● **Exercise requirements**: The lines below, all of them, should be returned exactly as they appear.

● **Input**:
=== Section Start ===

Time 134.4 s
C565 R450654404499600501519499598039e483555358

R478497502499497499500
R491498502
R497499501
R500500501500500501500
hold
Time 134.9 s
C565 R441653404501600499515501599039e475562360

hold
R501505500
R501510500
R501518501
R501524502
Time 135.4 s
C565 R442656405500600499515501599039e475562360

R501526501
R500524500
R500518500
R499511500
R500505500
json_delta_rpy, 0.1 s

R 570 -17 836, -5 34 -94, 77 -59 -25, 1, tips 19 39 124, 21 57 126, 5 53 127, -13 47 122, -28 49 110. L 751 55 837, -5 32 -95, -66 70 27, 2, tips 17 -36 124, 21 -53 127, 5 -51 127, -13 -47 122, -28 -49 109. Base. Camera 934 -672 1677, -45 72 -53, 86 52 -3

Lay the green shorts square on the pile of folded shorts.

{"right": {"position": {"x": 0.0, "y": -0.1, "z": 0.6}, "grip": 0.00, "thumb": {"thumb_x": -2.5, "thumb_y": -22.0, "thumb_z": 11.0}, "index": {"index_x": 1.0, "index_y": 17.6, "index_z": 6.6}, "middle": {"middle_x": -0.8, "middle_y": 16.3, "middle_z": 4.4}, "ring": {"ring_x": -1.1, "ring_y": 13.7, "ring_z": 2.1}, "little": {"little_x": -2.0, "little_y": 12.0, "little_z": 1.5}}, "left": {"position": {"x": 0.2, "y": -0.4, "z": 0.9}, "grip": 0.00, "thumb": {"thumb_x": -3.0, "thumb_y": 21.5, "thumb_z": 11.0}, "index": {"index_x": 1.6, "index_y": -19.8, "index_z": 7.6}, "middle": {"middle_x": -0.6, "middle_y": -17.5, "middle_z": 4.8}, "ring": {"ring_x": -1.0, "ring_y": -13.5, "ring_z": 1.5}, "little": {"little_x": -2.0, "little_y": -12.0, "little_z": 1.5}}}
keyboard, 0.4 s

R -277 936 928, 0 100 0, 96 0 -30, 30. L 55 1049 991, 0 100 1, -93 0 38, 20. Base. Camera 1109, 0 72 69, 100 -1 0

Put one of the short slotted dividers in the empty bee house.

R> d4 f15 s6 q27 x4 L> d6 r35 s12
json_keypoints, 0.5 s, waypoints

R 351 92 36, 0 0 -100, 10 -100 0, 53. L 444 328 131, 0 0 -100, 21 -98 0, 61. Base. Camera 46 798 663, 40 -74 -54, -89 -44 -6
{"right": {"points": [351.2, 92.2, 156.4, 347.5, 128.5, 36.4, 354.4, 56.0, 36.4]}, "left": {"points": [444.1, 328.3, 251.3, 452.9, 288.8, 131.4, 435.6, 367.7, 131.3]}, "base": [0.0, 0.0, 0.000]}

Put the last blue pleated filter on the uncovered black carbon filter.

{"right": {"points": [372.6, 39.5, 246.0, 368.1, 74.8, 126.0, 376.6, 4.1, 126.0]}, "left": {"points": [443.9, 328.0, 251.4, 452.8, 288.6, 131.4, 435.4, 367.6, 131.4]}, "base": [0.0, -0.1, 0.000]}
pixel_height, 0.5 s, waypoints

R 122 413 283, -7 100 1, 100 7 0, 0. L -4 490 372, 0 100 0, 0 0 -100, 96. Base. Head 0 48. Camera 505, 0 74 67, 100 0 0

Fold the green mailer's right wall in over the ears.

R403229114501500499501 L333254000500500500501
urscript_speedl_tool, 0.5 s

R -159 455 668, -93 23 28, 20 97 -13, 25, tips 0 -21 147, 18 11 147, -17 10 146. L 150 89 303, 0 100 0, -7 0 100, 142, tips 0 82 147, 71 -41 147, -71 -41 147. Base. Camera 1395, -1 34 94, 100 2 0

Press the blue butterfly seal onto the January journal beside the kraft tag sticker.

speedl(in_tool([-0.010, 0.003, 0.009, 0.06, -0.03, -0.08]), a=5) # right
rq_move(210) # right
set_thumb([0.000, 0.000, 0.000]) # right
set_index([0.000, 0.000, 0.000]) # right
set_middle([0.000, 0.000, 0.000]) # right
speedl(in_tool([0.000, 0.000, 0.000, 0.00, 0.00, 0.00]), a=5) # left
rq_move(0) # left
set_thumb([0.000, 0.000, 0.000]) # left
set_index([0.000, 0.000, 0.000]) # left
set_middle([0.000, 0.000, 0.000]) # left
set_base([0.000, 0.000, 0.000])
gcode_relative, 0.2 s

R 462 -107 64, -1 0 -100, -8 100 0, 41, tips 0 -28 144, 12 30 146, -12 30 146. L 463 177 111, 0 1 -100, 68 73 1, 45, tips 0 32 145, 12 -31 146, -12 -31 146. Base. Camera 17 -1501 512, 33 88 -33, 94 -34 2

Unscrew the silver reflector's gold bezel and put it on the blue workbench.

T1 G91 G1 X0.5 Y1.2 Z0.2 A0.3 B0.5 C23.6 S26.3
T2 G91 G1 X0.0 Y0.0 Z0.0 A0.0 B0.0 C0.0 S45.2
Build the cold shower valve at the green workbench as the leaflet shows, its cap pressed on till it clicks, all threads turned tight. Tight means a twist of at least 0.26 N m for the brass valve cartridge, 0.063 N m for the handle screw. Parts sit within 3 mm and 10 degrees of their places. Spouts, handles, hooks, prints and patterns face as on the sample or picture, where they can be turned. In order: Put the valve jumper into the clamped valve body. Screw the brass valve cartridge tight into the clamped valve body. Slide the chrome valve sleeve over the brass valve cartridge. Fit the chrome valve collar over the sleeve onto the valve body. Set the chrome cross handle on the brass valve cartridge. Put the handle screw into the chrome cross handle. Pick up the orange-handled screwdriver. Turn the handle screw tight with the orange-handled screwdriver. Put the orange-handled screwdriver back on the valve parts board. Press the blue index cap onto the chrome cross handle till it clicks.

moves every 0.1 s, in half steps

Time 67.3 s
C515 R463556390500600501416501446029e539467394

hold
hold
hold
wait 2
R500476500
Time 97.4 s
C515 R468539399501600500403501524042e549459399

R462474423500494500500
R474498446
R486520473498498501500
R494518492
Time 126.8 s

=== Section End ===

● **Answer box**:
Time 134.4 s
C565 R450654404499600501519499598039e483555358

R478497502499497499500
R491498502
R497499501
R500500501500500501500
hold
Time 134.9 s
C565 R441653404501600499515501599039e475562360

hold
R501505500
R501510500
R501518501
R501524502
Time 135.4 s
C565 R442656405500600499515501599039e475562360

R501526501
R500524500
R500518500
R499511500
R500505500
json_delta_rpy, 0.1 s

R 570 -17 836, -5 34 -94, 77 -59 -25, 1, tips 19 39 124, 21 57 126, 5 53 127, -13 47 122, -28 49 110. L 751 55 837, -5 32 -95, -66 70 27, 2, tips 17 -36 124, 21 -53 127, 5 -51 127, -13 -47 122, -28 -49 109. Base. Camera 934 -672 1677, -45 72 -53, 86 52 -3

Lay the green shorts square on the pile of folded shorts.

{"right": {"position": {"x": 0.0, "y": -0.1, "z": 0.6}, "grip": 0.00, "thumb": {"thumb_x": -2.5, "thumb_y": -22.0, "thumb_z": 11.0}, "index": {"index_x": 1.0, "index_y": 17.6, "index_z": 6.6}, "middle": {"middle_x": -0.8, "middle_y": 16.3, "middle_z": 4.4}, "ring": {"ring_x": -1.1, "ring_y": 13.7, "ring_z": 2.1}, "little": {"little_x": -2.0, "little_y": 12.0, "little_z": 1.5}}, "left": {"position": {"x": 0.2, "y": -0.4, "z": 0.9}, "grip": 0.00, "thumb": {"thumb_x": -3.0, "thumb_y": 21.5, "thumb_z": 11.0}, "index": {"index_x": 1.6, "index_y": -19.8, "index_z": 7.6}, "middle": {"middle_x": -0.6, "middle_y": -17.5, "middle_z": 4.8}, "ring": {"ring_x": -1.0, "ring_y": -13.5, "ring_z": 1.5}, "little": {"little_x": -2.0, "little_y": -12.0, "little_z": 1.5}}}
keyboard, 0.4 s

R -277 936 928, 0 100 0, 96 0 -30, 30. L 55 1049 991, 0 100 1, -93 0 38, 20. Base. Camera 1109, 0 72 69, 100 -1 0

Put one of the short slotted dividers in the empty bee house.

R> d4 f15 s6 q27 x4 L> d6 r35 s12
json_keypoints, 0.5 s, waypoints

R 351 92 36, 0 0 -100, 10 -100 0, 53. L 444 328 131, 0 0 -100, 21 -98 0, 61. Base. Camera 46 798 663, 40 -74 -54, -89 -44 -6
{"right": {"points": [351.2, 92.2, 156.4, 347.5, 128.5, 36.4, 354.4, 56.0, 36.4]}, "left": {"points": [444.1, 328.3, 251.3, 452.9, 288.8, 131.4, 435.6, 367.7, 131.3]}, "base": [0.0, 0.0, 0.000]}

Put the last blue pleated filter on the uncovered black carbon filter.

{"right": {"points": [372.6, 39.5, 246.0, 368.1, 74.8, 126.0, 376.6, 4.1, 126.0]}, "left": {"points": [443.9, 328.0, 251.4, 452.8, 288.6, 131.4, 435.4, 367.6, 131.4]}, "base": [0.0, -0.1, 0.000]}
pixel_height, 0.5 s, waypoints

R 122 413 283, -7 100 1, 100 7 0, 0. L -4 490 372, 0 100 0, 0 0 -100, 96. Base. Head 0 48. Camera 505, 0 74 67, 100 0 0

Fold the green mailer's right wall in over the ears.

R403229114501500499501 L333254000500500500501
urscript_speedl_tool, 0.5 s

R -159 455 668, -93 23 28, 20 97 -13, 25, tips 0 -21 147, 18 11 147, -17 10 146. L 150 89 303, 0 100 0, -7 0 100, 142, tips 0 82 147, 71 -41 147, -71 -41 147. Base. Camera 1395, -1 34 94, 100 2 0

Press the blue butterfly seal onto the January journal beside the kraft tag sticker.

speedl(in_tool([-0.010, 0.003, 0.009, 0.06, -0.03, -0.08]), a=5) # right
rq_move(210) # right
set_thumb([0.000, 0.000, 0.000]) # right
set_index([0.000, 0.000, 0.000]) # right
set_middle([0.000, 0.000, 0.000]) # right
speedl(in_tool([0.000, 0.000, 0.000, 0.00, 0.00, 0.00]), a=5) # left
rq_move(0) # left
set_thumb([0.000, 0.000, 0.000]) # left
set_index([0.000, 0.000, 0.000]) # left
set_middle([0.000, 0.000, 0.000]) # left
set_base([0.000, 0.000, 0.000])
gcode_relative, 0.2 s

R 462 -107 64, -1 0 -100, -8 100 0, 41, tips 0 -28 144, 12 30 146, -12 30 146. L 463 177 111, 0 1 -100, 68 73 1, 45, tips 0 32 145, 12 -31 146, -12 -31 146. Base. Camera 17 -1501 512, 33 88 -33, 94 -34 2

Unscrew the silver reflector's gold bezel and put it on the blue workbench.

T1 G91 G1 X0.5 Y1.2 Z0.2 A0.3 B0.5 C23.6 S26.3
T2 G91 G1 X0.0 Y0.0 Z0.0 A0.0 B0.0 C0.0 S45.2
Build the cold shower valve at the green workbench as the leaflet shows, its cap pressed on till it clicks, all threads turned tight. Tight means a twist of at least 0.26 N m for the brass valve cartridge, 0.063 N m for the handle screw. Parts sit within 3 mm and 10 degrees of their places. Spouts, handles, hooks, prints and patterns face as on the sample or picture, where they can be turned. In order: Put the valve jumper into the clamped valve body. Screw the brass valve cartridge tight into the clamped valve body. Slide the chrome valve sleeve over the brass valve cartridge. Fit the chrome valve collar over the sleeve onto the valve body. Set the chrome cross handle on the brass valve cartridge. Put the handle screw into the chrome cross handle. Pick up the orange-handled screwdriver. Turn the handle screw tight with the orange-handled screwdriver. Put the orange-handled screwdriver back on the valve parts board. Press the blue index cap onto the chrome cross handle till it clicks.

moves every 0.1 s, in half steps

Time 67.3 s
C515 R463556390500600501416501446029e539467394

hold
hold
hold
wait 2
R500476500
Time 97.4 s
C515 R468539399501600500403501524042e549459399

R462474423500494500500
R474498446
R486520473498498501500
R494518492
Time 126.8 s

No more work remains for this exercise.